A limitation of our study was the collection of health diaries from only one-third of the participants randomized in the parent trial; nevertheless, all participants were invited to take part irrespective of adherence to pill taking, and 759 participants gave sufficient power to identify relative risks of 0.7 for URTI episodes and 0.8 for duration. It is possible, but unlikely, that self-selection of participants from the parent study was influenced by any early effect (or lack of effect) of study treatment on URTI symptoms. Limitations in some of our analyses include our use of semiannual self-reported adherence to pill-taking; lack of laboratory confirmation of URTI; and potential misclassification of colds and ILI by symptom-based case definitions.
CONCLUSIONS
Supplementation with 1000 IU/day vitamin D3 supplementation conferred no significant benefit on the incidence, duration, or severity of URTI symptoms in our study population of adults aged 45 years and older without preexisting vitamin D deficiency. Our results suggest that supplementation at this level, or by inference, at the level of the Recommended Dietary Allowance in North America [27] and the European Union [28], and contained in many commonly used supplements, is unlikely to have any noticeable benefit in URTI prevention in the nondeficient adult population. The effects on URTI of supplementation in adults with vitamin D deficiency (<12 ng/mL) should be addressed in future trials.
Supplementary Data
Supplementary materials are available at Clinical Infectious Diseases online (http://cid.oxfordjournals.org). Supplementary materials consist of data provided by the author that are published to benefit the reader. The posted materials are not copyedited. The contents of all supplementary data are the sole responsibility of the authors. Questions or messages regarding errors should be addressed to the author.
Notes
Acknowledgments. The authors are grateful to the participants, coinvestigators, and study coordinators in the Vitamin D/Calcium Polyp Prevention Study who made this research possible.

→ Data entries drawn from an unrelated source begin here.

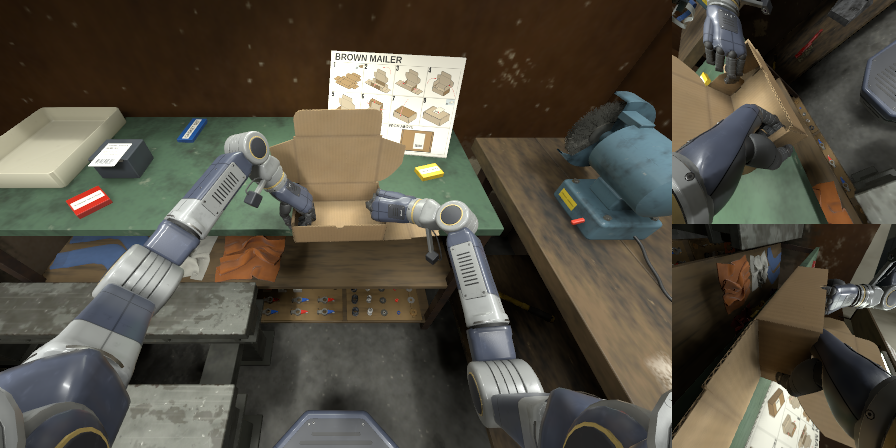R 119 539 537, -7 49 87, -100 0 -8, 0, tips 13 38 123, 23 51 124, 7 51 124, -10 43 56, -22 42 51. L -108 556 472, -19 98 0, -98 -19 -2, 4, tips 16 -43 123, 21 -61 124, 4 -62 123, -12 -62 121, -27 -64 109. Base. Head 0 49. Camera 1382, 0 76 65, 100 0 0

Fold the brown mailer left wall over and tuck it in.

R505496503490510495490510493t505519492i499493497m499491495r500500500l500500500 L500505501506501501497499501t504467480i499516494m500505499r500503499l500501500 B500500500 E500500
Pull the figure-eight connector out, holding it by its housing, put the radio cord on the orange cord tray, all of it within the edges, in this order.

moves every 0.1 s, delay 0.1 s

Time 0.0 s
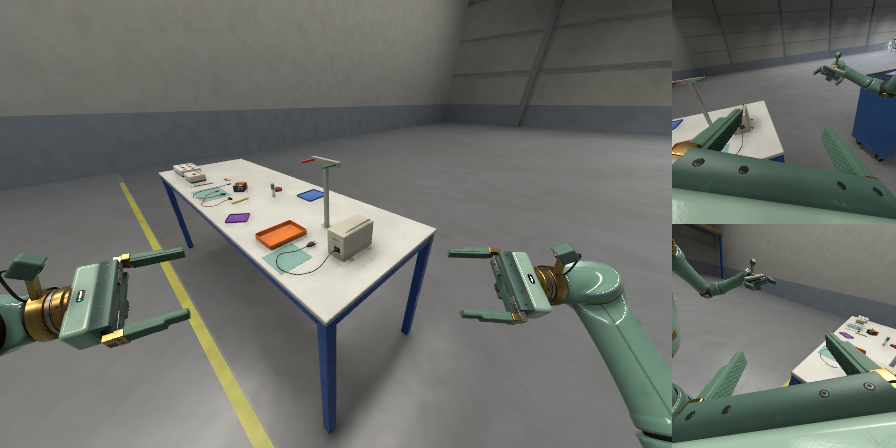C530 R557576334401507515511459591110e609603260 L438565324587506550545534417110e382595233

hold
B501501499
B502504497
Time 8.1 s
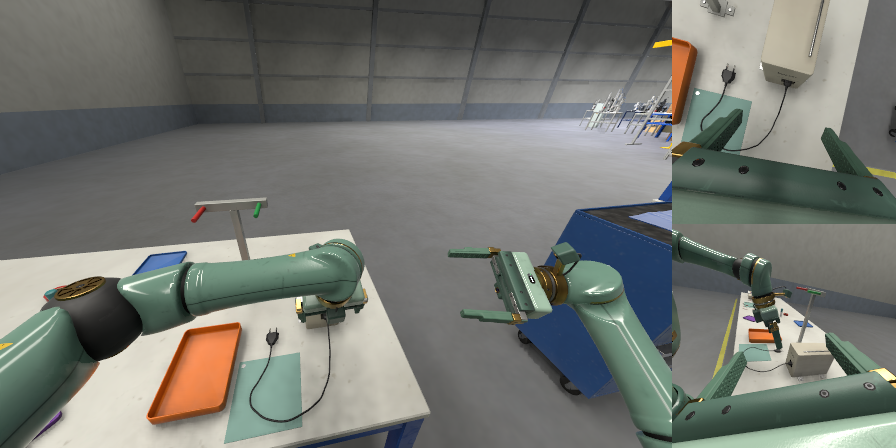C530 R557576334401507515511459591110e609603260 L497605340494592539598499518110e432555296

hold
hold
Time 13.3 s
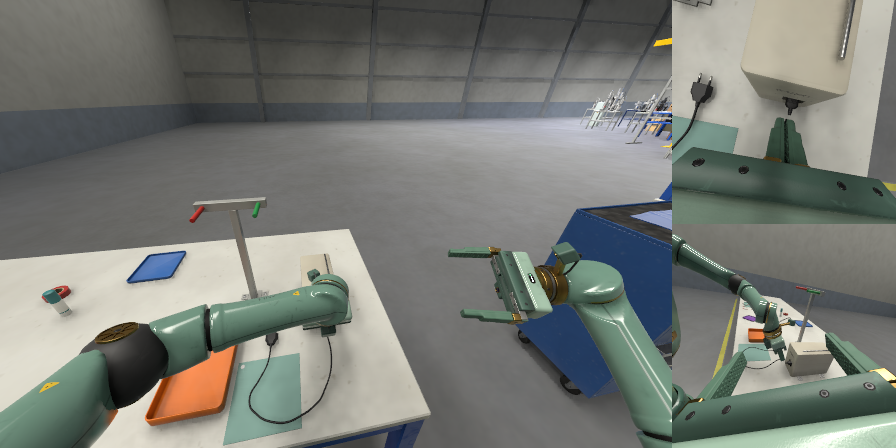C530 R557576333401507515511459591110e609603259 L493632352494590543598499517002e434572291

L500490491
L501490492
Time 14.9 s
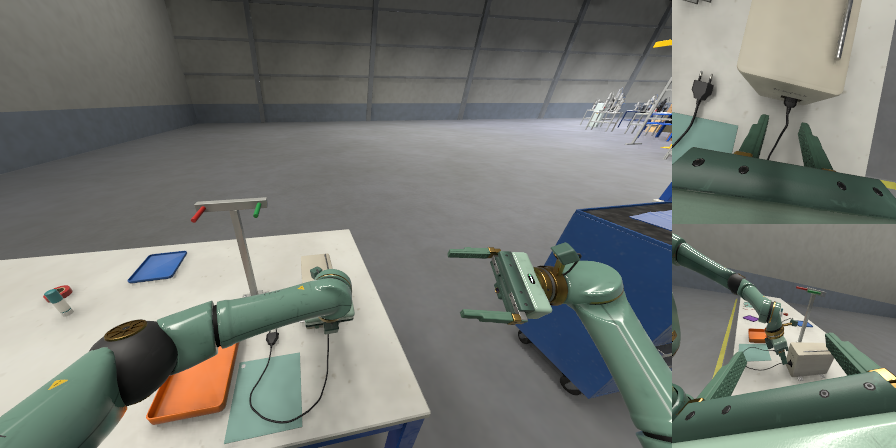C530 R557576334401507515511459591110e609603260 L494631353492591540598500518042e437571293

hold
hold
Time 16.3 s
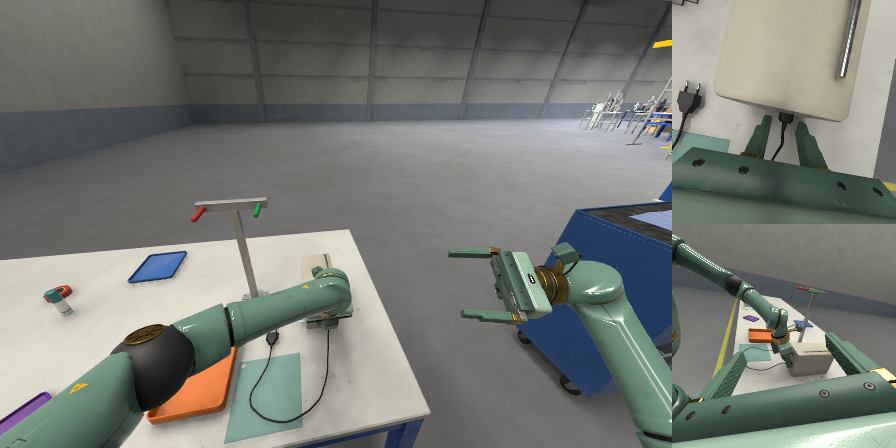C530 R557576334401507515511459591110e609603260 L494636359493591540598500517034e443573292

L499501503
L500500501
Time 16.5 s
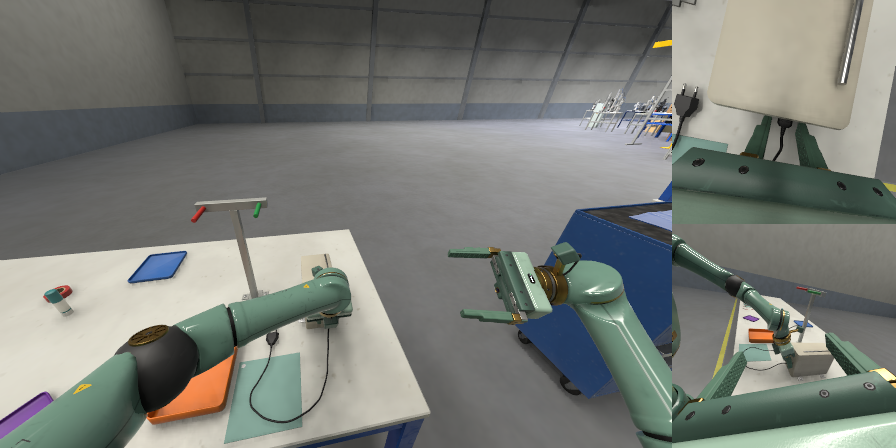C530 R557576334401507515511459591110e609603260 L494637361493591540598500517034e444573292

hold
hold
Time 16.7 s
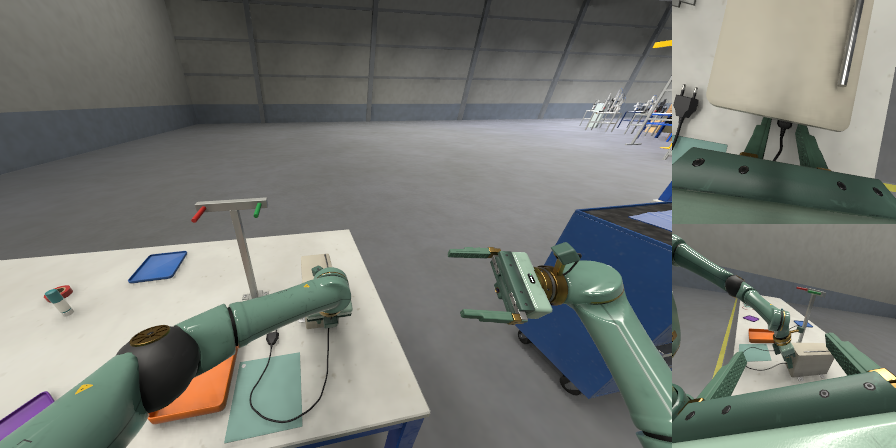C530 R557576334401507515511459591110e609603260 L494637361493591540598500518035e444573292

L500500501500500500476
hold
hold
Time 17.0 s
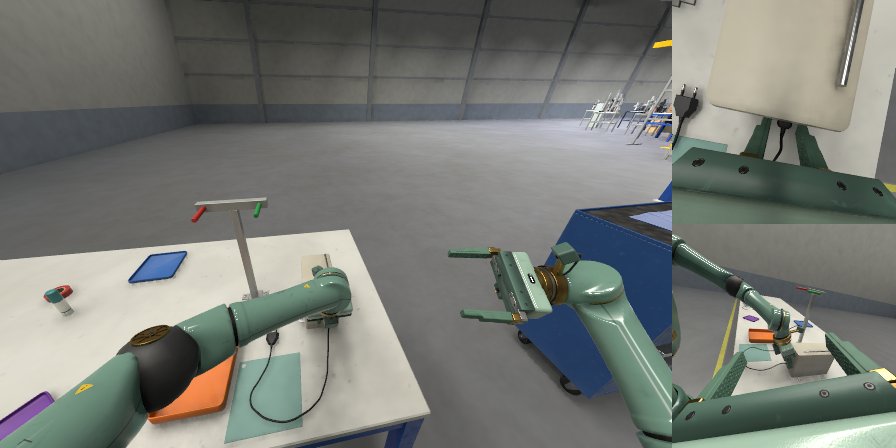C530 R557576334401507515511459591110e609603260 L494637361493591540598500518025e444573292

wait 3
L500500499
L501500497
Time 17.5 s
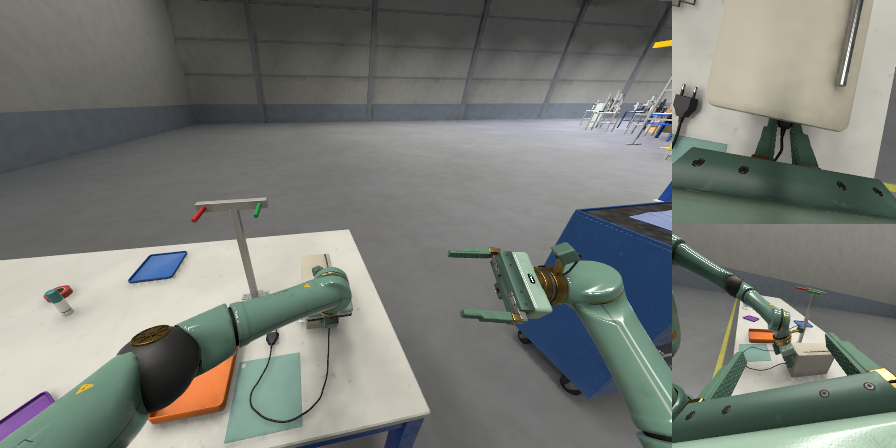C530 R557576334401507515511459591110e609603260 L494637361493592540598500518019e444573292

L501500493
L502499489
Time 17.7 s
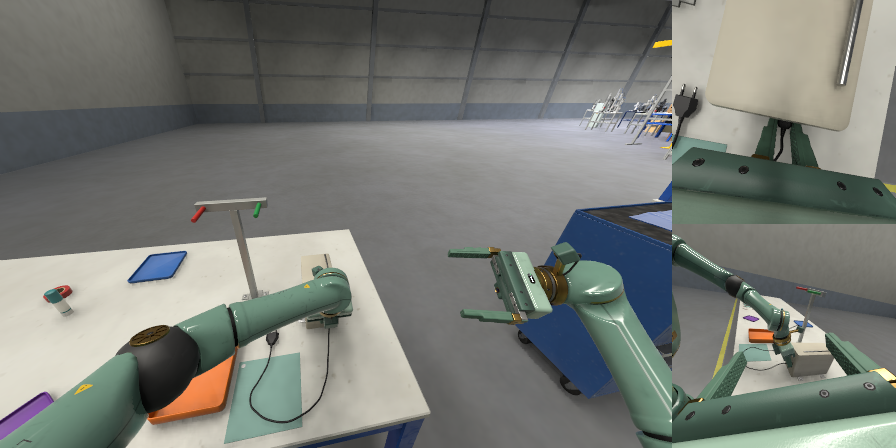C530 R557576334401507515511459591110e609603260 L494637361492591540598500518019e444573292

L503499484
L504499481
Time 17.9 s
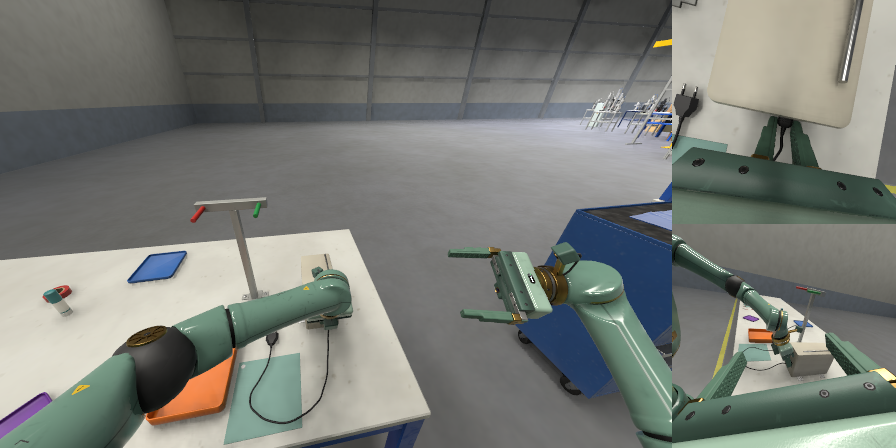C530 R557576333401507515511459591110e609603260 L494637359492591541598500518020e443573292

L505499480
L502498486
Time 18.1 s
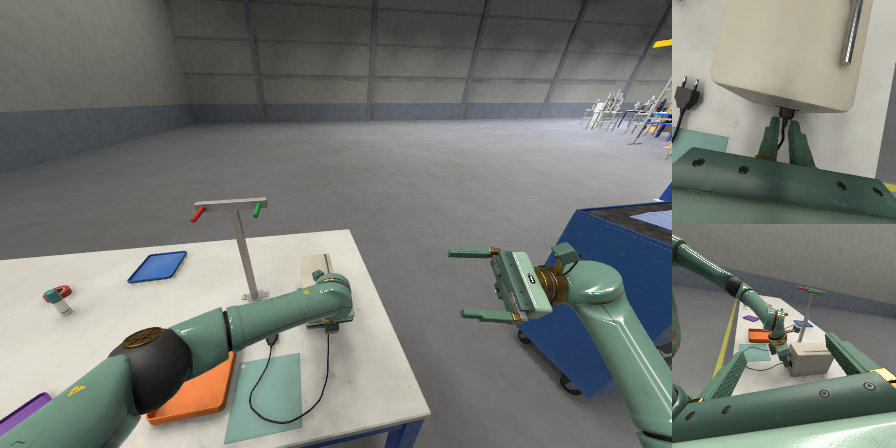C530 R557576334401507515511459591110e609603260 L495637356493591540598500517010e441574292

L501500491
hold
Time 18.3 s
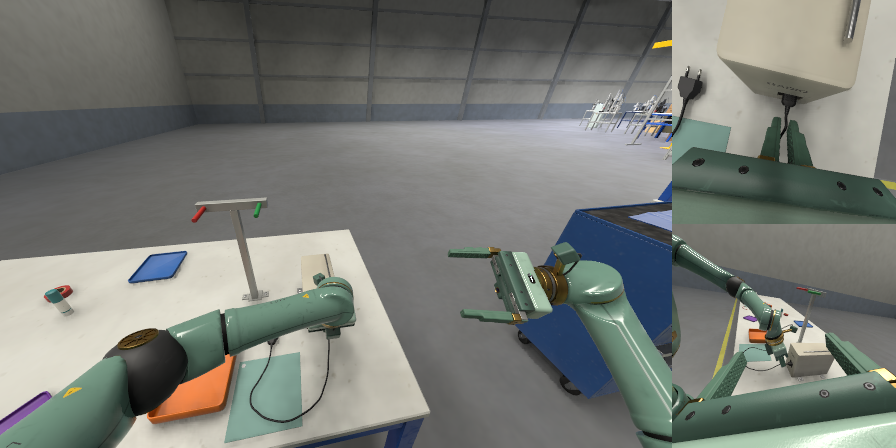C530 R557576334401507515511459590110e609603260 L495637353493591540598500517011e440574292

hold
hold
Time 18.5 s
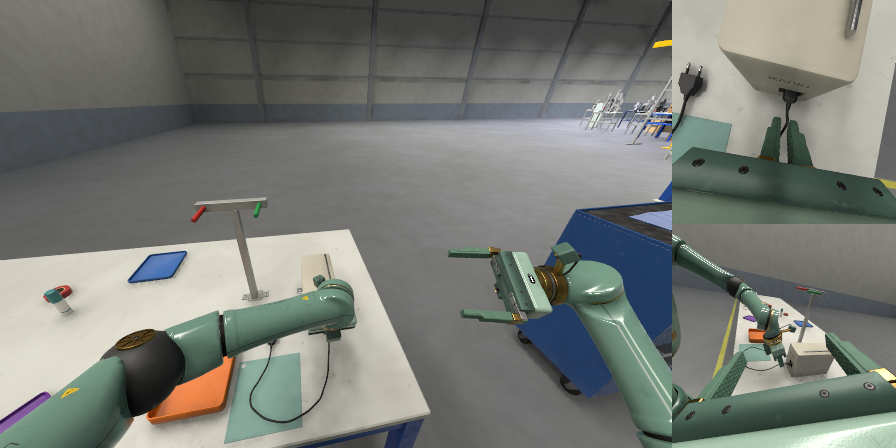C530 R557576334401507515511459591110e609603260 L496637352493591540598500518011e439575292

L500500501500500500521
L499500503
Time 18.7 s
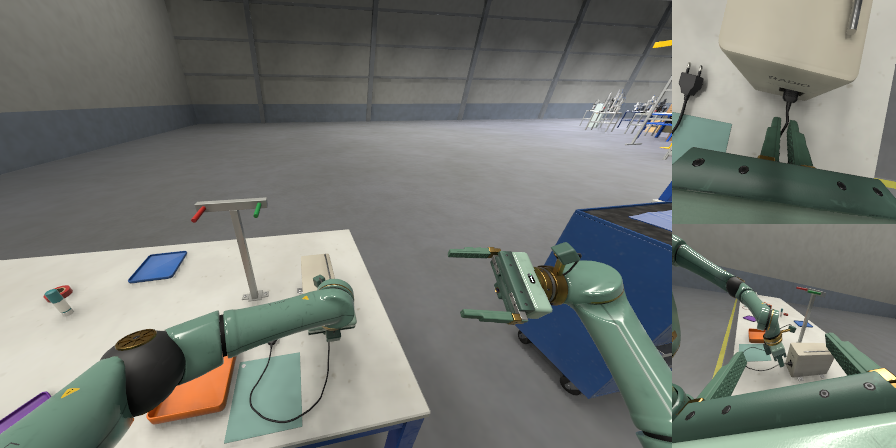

The Polyp Prevention Trial is registered at www.clinicaltrials.gov (NCT00153816).
Financial support. This work was supported by the National Cancer Institute at the National Institutes of Health (grant numbers CA098286 and CA098286-S to J. A. B.). Study pills were provided by Pfizer Consumer Healthcare.
Potential conflicts of interest. Together with Dartmouth College, J. A. B. holds a use patent for the chemopreventive use of calcium supplementation. All other authors report no potential conflicts.
All authors have submitted the ICMJE Form for Disclosure of Potential Conflicts of Interest. Conflicts that the editors consider relevant to the content of the manuscript have been disclosed.